Government Technology

Contest Opens to Award Travel Expenses for City Employees to Attend CityCamp


January 5, 2010 By

With economic woes besieging local governments, among the last things cities are inclined to spend money on is sending employees to distant conferences. But the organizers of CityCamp are looking to help municipal public servants get to Chicago later this month by awarding $500 scholarships to four innovative city IT project leaders.

CityCamp, a so-called unconference hosted by the Rockefeller Foundation, takes place in the Windy City over the weekend of Jan. 23-24. An unconference is a relatively new description of an event that eschews high admission fees and industry-sponsored keynotes and sessions.
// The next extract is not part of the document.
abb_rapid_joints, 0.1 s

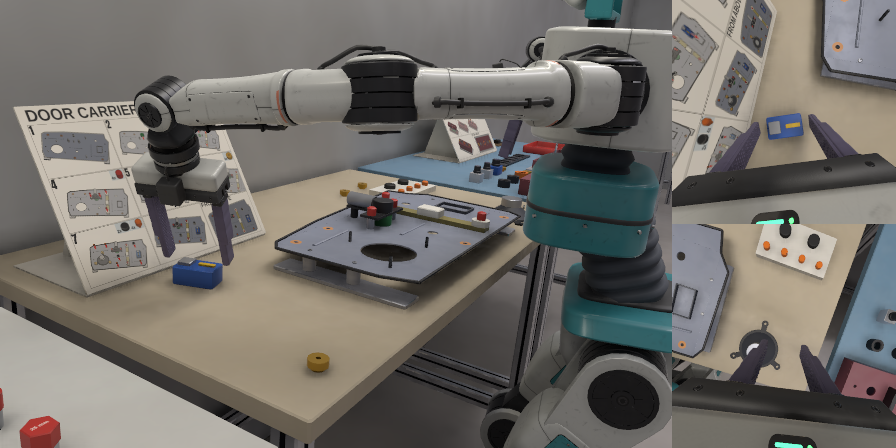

Instead, unconferences are user-generated affairs that revolve largely around workshops and networking.

"The point of CityCamp is to get a dialogue going between city officials, people working in city government, and the civic hacker community or the transparency community or journalists or whoever is interested and get them all talking to each other," said Jennifer Pahlka, one of the creators of CityCamp and a director at Code for America, an organization that aims to leverage Web 2.0 technology to help cities out from economic turmoil.

CityCamp is the brainchild of Pahlka; Kevin Curry, chief scientist and co-founder of Bridgeborn, a Virginia Beach, Va., IT solutions company specializing in Extract, Transform, Load and Visualize (ETL-V) technology; and Pam Broviak, city engineer/assistant director of Public Works of Geneva, Ill. Having met at various government 2.0 and transparency conferences, the trio felt that local government IT was getting lost in the discussion.

"It was at a transparency camp at Google where a bunch of us with similar interests realized all this focus on the federal government is good, but what's really missing and where government really intersects people's lives on a daily basis, and especially where technology may intersect their lives, is locally," Curry said. After suggesting via Twitter that they develop an unconference for local government IT, CityCamp was born.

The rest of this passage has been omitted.